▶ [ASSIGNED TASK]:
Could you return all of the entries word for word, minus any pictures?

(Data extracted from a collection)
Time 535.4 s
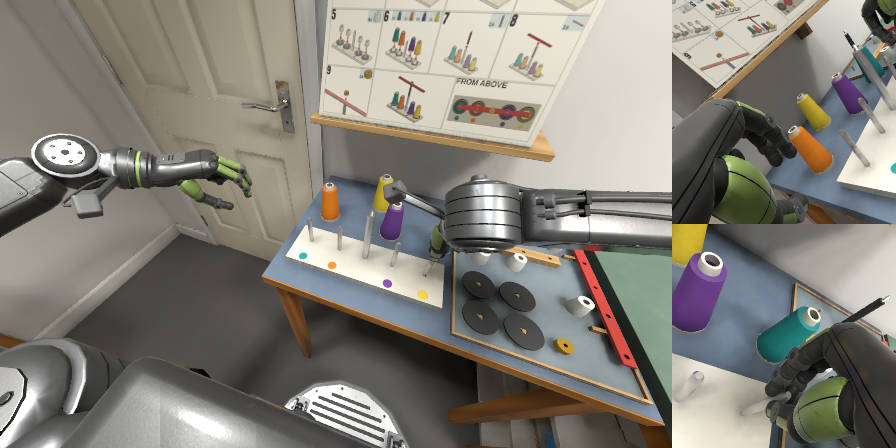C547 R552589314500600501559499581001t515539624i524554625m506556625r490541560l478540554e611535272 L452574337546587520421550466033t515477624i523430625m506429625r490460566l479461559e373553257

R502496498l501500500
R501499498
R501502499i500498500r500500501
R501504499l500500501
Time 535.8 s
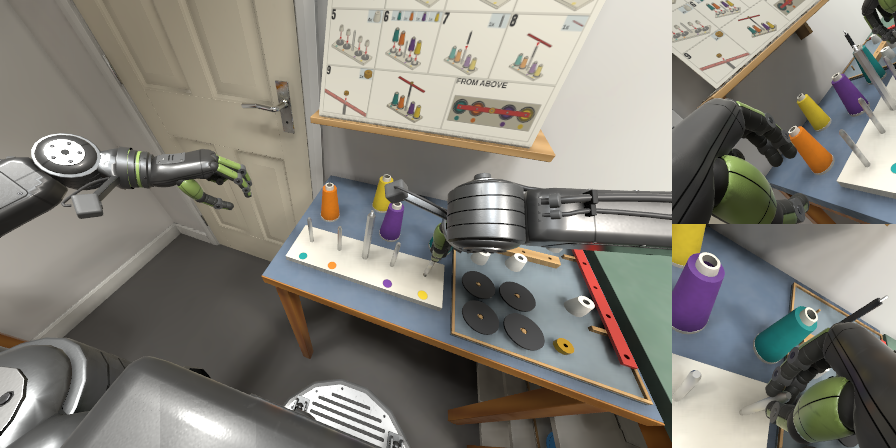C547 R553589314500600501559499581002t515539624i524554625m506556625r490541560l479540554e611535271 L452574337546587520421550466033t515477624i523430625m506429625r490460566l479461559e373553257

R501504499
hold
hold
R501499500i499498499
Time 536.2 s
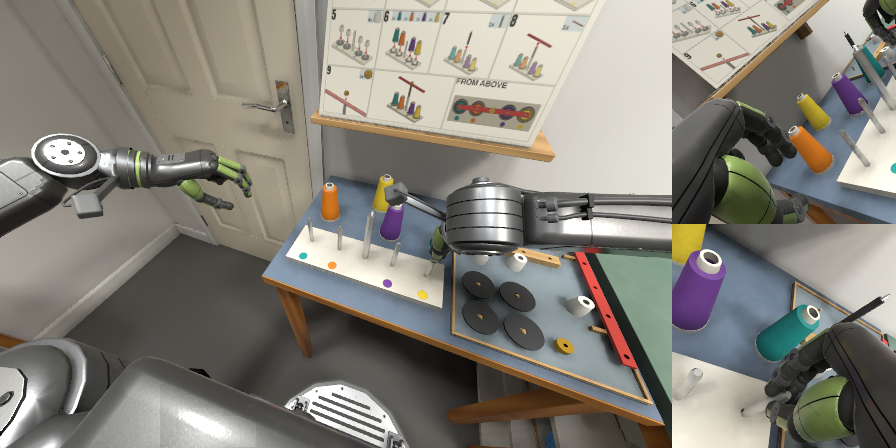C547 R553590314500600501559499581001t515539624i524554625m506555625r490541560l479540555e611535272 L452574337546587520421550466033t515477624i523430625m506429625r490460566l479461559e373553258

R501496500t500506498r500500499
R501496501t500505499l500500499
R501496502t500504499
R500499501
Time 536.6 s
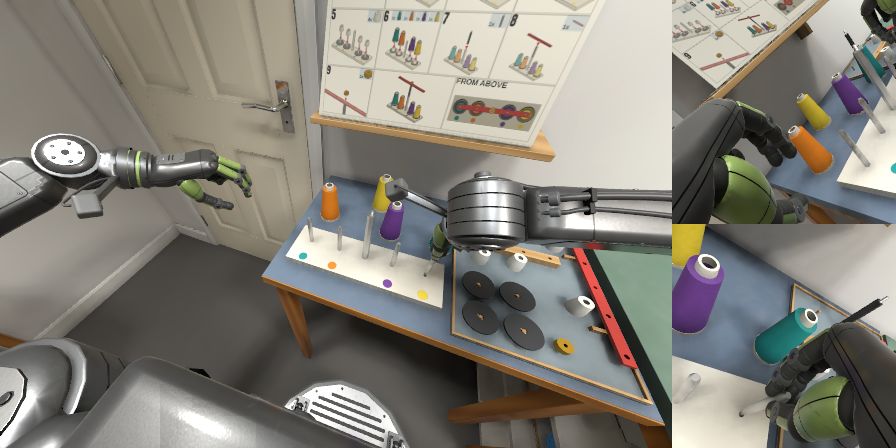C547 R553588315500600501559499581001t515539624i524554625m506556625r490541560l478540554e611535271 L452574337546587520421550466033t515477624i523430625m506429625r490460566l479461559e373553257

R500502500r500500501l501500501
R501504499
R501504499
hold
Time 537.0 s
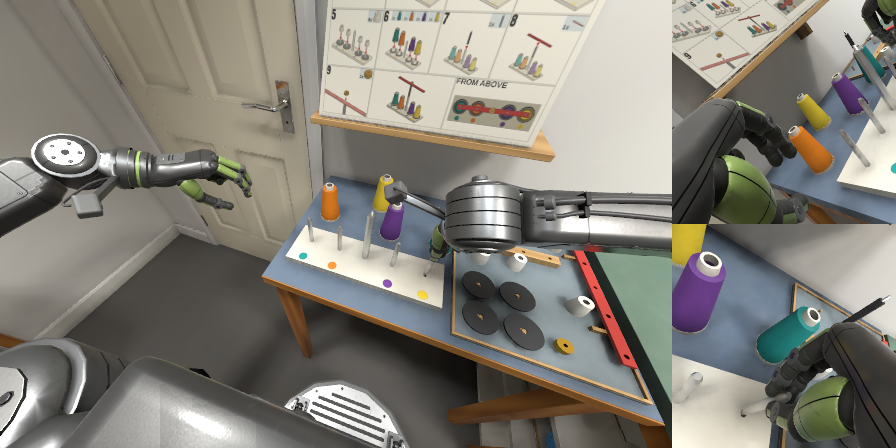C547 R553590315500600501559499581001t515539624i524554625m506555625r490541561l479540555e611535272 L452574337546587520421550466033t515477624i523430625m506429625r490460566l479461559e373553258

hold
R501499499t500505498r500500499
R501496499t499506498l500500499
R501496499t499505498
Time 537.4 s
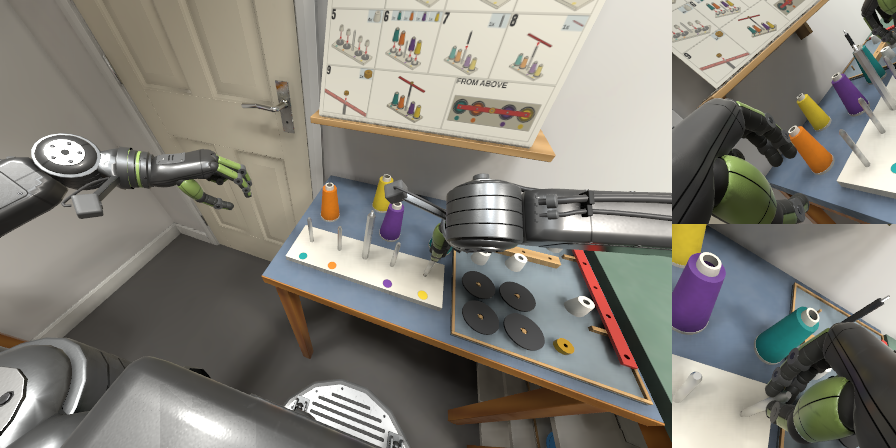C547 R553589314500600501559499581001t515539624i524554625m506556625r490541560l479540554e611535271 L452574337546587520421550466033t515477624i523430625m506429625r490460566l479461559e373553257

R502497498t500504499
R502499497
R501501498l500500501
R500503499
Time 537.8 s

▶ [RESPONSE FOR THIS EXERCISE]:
Time 535.4 s
C547 R552589314500600501559499581001t515539624i524554625m506556625r490541560l478540554e611535272 L452574337546587520421550466033t515477624i523430625m506429625r490460566l479461559e373553257

R502496498l501500500
R501499498
R501502499i500498500r500500501
R501504499l500500501
Time 535.8 s
C547 R553589314500600501559499581002t515539624i524554625m506556625r490541560l479540554e611535271 L452574337546587520421550466033t515477624i523430625m506429625r490460566l479461559e373553257

R501504499
hold
hold
R501499500i499498499
Time 536.2 s
C547 R553590314500600501559499581001t515539624i524554625m506555625r490541560l479540555e611535272 L452574337546587520421550466033t515477624i523430625m506429625r490460566l479461559e373553258

R501496500t500506498r500500499
R501496501t500505499l500500499
R501496502t500504499
R500499501
Time 536.6 s
C547 R553588315500600501559499581001t515539624i524554625m506556625r490541560l478540554e611535271 L452574337546587520421550466033t515477624i523430625m506429625r490460566l479461559e373553257

R500502500r500500501l501500501
R501504499
R501504499
hold
Time 537.0 s
C547 R553590315500600501559499581001t515539624i524554625m506555625r490541561l479540555e611535272 L452574337546587520421550466033t515477624i523430625m506429625r490460566l479461559e373553258

hold
R501499499t500505498r500500499
R501496499t499506498l500500499
R501496499t499505498
Time 537.4 s
C547 R553589314500600501559499581001t515539624i524554625m506556625r490541560l479540554e611535271 L452574337546587520421550466033t515477624i523430625m506429625r490460566l479461559e373553257

R502497498t500504499
R502499497
R501501498l500500501
R500503499
Time 537.8 s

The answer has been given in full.